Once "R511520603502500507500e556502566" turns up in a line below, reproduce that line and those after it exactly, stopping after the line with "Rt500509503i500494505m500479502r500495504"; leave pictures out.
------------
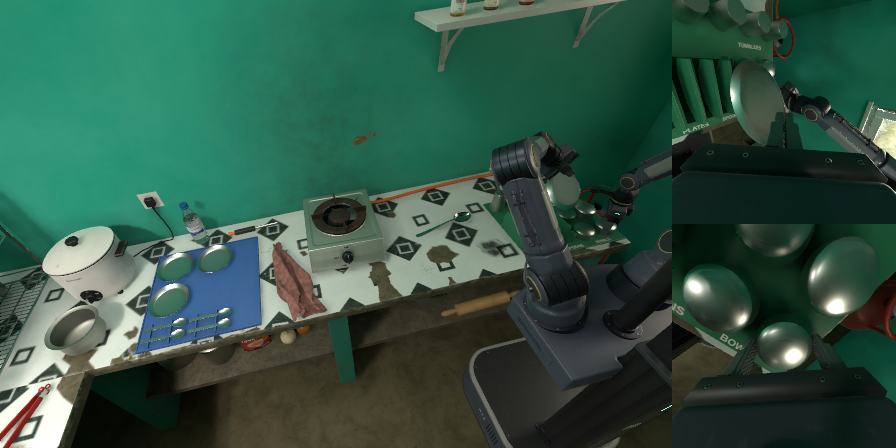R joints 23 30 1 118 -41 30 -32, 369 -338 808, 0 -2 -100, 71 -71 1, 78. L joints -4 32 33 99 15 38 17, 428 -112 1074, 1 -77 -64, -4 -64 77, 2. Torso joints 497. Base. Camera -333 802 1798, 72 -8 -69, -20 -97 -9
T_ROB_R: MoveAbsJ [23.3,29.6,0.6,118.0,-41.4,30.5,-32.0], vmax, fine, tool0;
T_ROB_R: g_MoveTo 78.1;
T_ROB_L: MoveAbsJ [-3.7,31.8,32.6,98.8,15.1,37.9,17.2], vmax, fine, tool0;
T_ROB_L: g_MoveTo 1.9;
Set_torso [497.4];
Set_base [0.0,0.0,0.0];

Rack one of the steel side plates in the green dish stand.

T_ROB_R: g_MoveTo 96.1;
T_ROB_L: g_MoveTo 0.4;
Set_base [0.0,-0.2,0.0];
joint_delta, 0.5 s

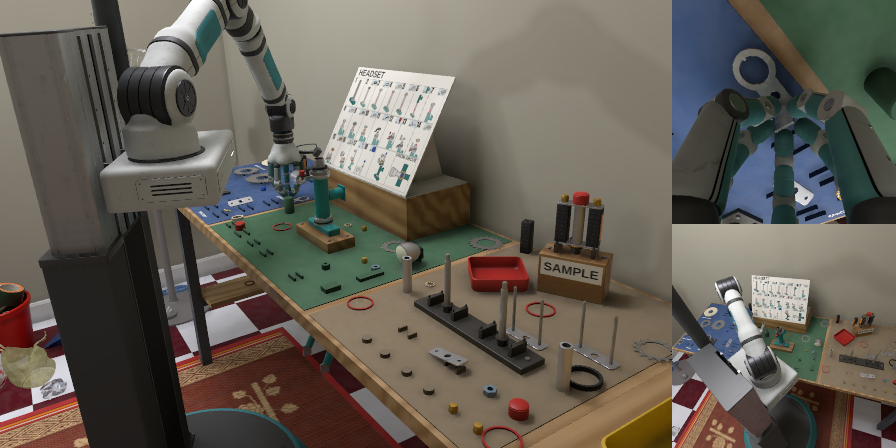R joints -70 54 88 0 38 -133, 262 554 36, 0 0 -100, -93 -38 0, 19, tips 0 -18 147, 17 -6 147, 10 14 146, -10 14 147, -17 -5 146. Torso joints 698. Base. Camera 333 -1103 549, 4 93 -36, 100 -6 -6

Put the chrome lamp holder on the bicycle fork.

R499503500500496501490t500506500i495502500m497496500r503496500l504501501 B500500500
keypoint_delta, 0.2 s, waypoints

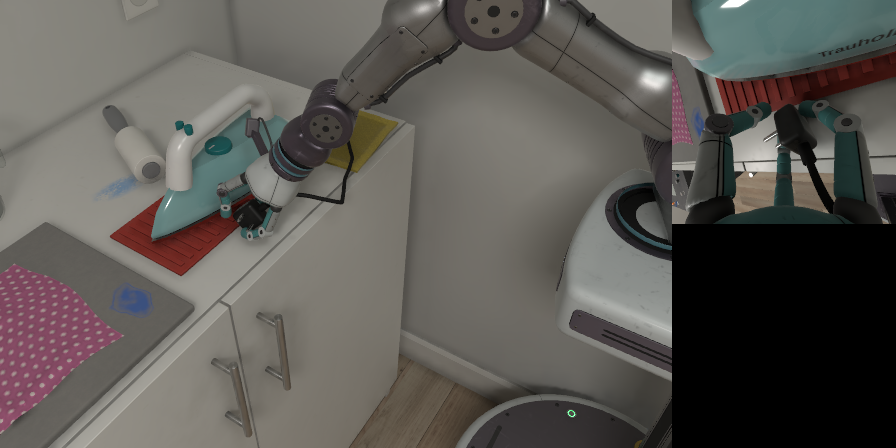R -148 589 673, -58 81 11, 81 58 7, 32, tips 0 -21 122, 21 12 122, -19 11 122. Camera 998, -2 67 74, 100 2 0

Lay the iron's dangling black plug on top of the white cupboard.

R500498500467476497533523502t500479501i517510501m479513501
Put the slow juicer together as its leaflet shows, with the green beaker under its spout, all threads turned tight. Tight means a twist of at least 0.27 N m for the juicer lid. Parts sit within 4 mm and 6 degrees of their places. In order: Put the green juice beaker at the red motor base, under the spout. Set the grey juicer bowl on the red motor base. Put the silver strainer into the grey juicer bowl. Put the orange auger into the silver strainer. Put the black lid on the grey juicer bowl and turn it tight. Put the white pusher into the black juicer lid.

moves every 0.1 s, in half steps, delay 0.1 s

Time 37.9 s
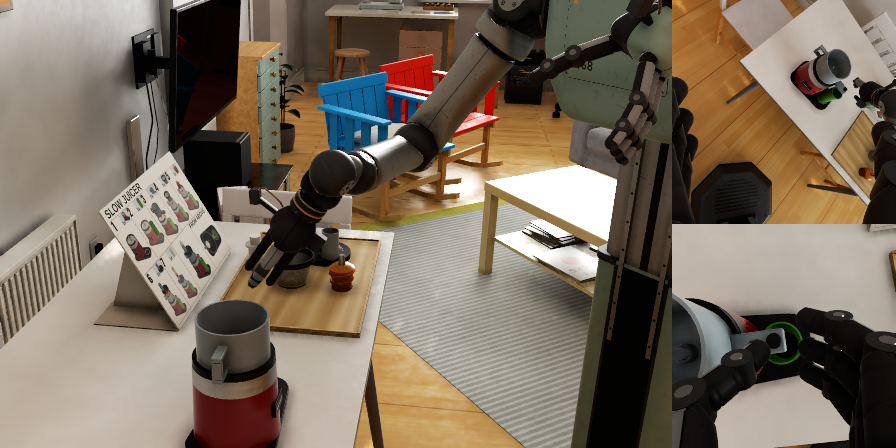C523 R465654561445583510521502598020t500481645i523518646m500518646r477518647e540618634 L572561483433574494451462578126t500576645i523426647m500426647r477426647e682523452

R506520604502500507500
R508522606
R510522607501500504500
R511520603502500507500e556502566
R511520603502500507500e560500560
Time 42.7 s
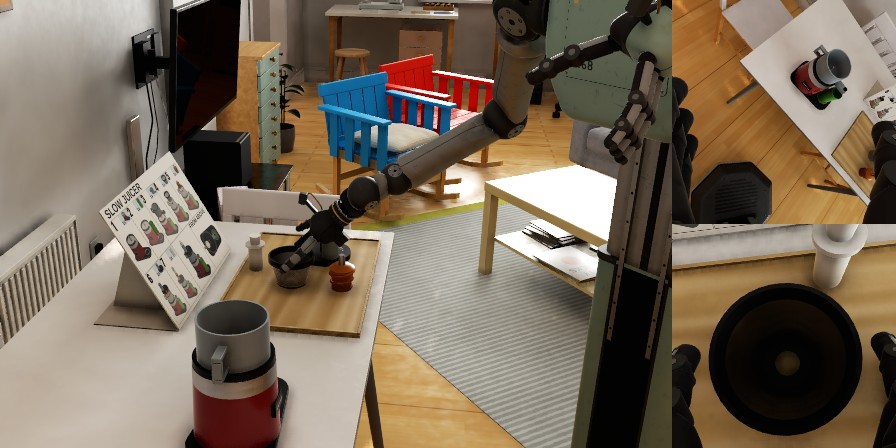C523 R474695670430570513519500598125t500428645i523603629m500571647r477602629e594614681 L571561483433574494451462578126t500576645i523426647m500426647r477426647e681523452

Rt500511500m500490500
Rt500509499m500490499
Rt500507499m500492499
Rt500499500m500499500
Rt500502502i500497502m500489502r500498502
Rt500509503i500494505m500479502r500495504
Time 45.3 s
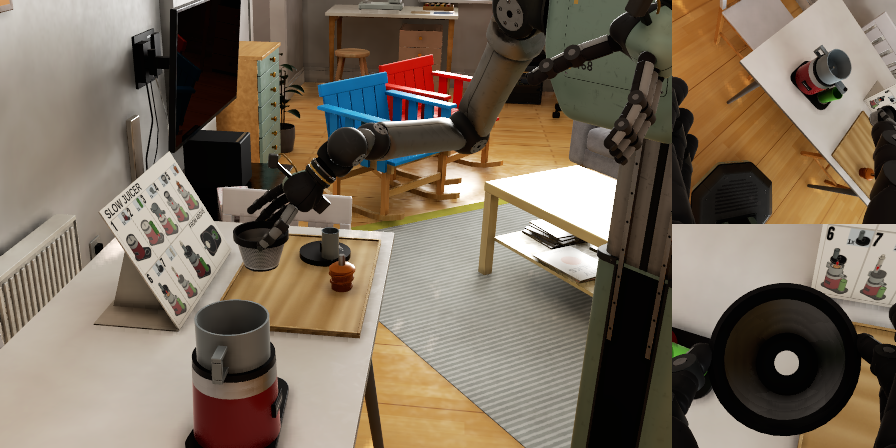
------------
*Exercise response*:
R511520603502500507500e556502566
R511520603502500507500e560500560
Time 42.7 s
C523 R474695670430570513519500598125t500428645i523603629m500571647r477602629e594614681 L571561483433574494451462578126t500576645i523426647m500426647r477426647e681523452

Rt500511500m500490500
Rt500509499m500490499
Rt500507499m500492499
Rt500499500m500499500
Rt500502502i500497502m500489502r500498502
Rt500509503i500494505m500479502r500495504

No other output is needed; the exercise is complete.